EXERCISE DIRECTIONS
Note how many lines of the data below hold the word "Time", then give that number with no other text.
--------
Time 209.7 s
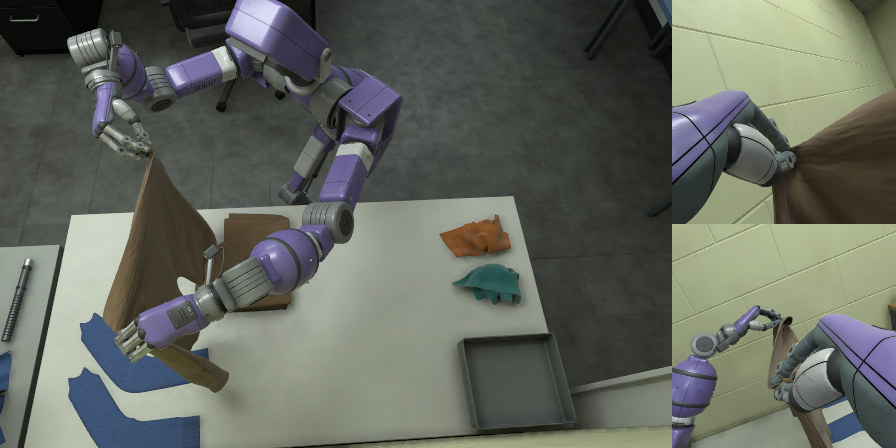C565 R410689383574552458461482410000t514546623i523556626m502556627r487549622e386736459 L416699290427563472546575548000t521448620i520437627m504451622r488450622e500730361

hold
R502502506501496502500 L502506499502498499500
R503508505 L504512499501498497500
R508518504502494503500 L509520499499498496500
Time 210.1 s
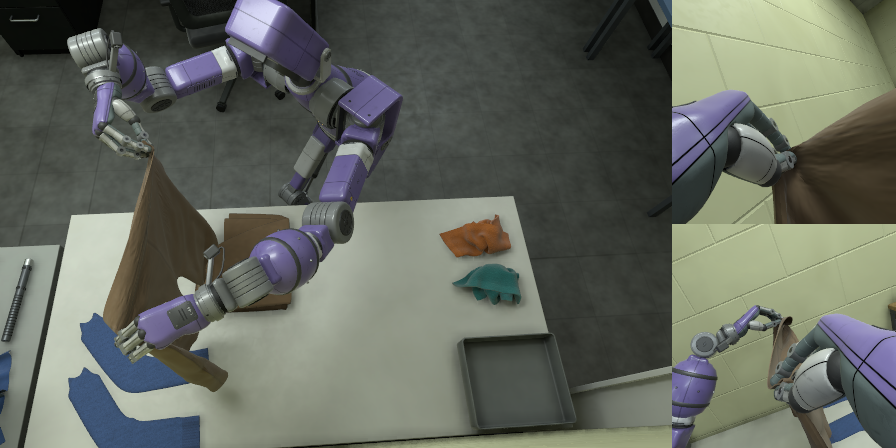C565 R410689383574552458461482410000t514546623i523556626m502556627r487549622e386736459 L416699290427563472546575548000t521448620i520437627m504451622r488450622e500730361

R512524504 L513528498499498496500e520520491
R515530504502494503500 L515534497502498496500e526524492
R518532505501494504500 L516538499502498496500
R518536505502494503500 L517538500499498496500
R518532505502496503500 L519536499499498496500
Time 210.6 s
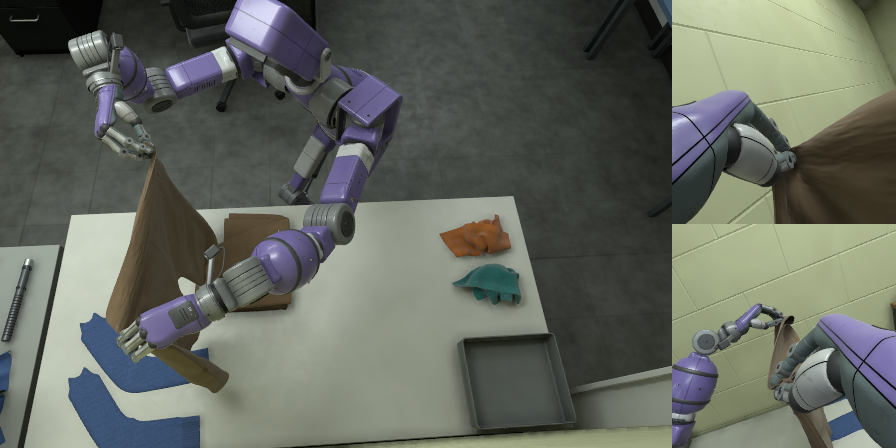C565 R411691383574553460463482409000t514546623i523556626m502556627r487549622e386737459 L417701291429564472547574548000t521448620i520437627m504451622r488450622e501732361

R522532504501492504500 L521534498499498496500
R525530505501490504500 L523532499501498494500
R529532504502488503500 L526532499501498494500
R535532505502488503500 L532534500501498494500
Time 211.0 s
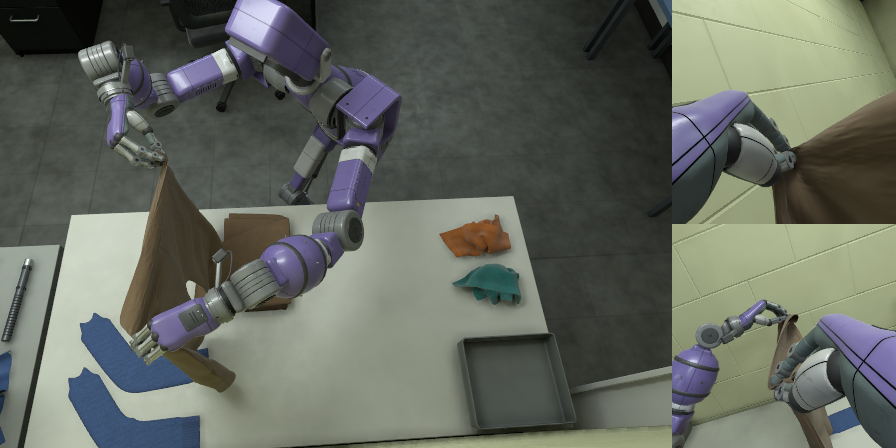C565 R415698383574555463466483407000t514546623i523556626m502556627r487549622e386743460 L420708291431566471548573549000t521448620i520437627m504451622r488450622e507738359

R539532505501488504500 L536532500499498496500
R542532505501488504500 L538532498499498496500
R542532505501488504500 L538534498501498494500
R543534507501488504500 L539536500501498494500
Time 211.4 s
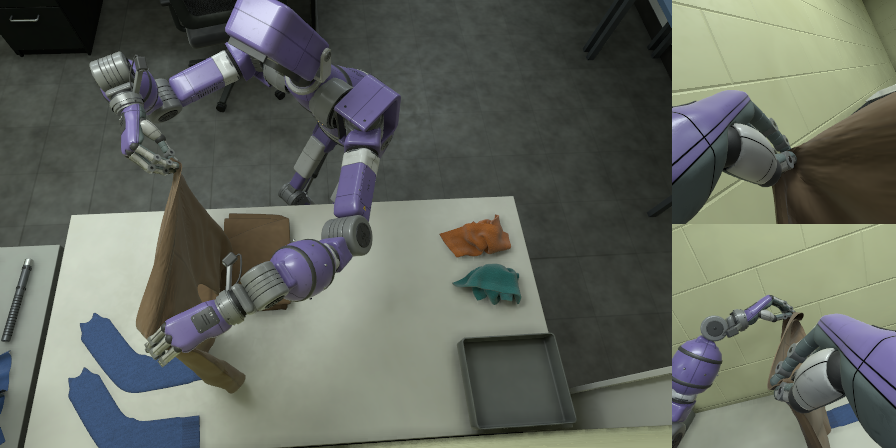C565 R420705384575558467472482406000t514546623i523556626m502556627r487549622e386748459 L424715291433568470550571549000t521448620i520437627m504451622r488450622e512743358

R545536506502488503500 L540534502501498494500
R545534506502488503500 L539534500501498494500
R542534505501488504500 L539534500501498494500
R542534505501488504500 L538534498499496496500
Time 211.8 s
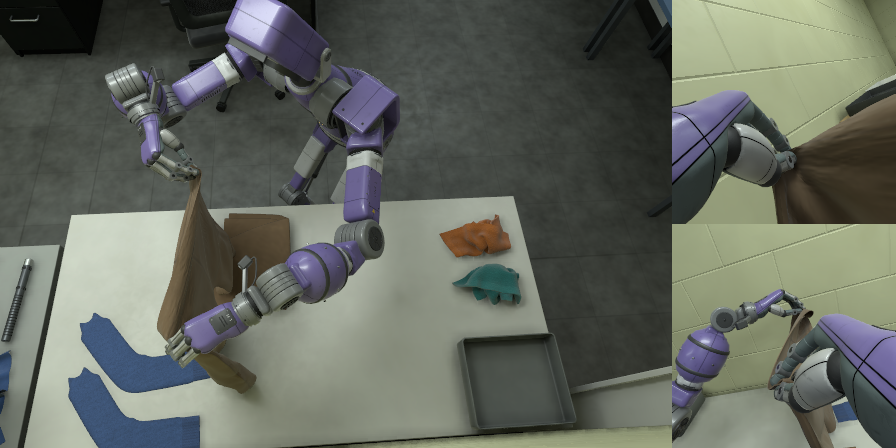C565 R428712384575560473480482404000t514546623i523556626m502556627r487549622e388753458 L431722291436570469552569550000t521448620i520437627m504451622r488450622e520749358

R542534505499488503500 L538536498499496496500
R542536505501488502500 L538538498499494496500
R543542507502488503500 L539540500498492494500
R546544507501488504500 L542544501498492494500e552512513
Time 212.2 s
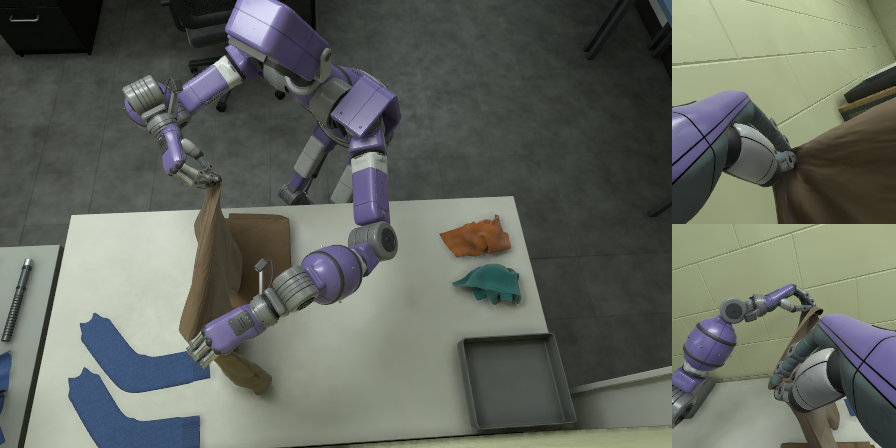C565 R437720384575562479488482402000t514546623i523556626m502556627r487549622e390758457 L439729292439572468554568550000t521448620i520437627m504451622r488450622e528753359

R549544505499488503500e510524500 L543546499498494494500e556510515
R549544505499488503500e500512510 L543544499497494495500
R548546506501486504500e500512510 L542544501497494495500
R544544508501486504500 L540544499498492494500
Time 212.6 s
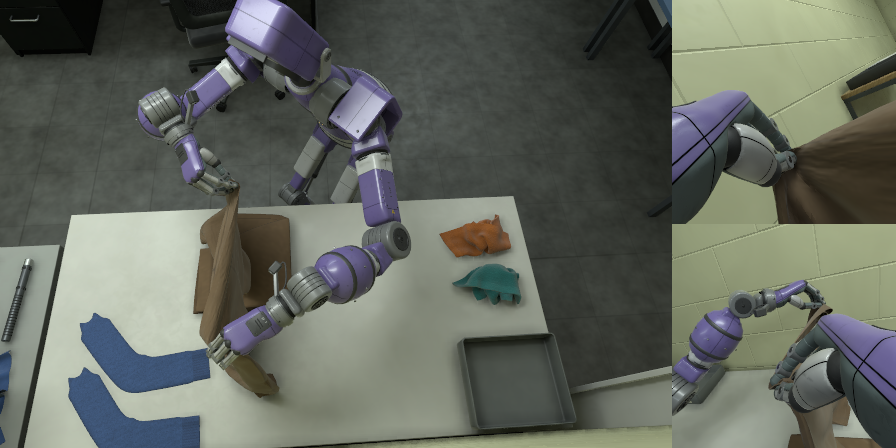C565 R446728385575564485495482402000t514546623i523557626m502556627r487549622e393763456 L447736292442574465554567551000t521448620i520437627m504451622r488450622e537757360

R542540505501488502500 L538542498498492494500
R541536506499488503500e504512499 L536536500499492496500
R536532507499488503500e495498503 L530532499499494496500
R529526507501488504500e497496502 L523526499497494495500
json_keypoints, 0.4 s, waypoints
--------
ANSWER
8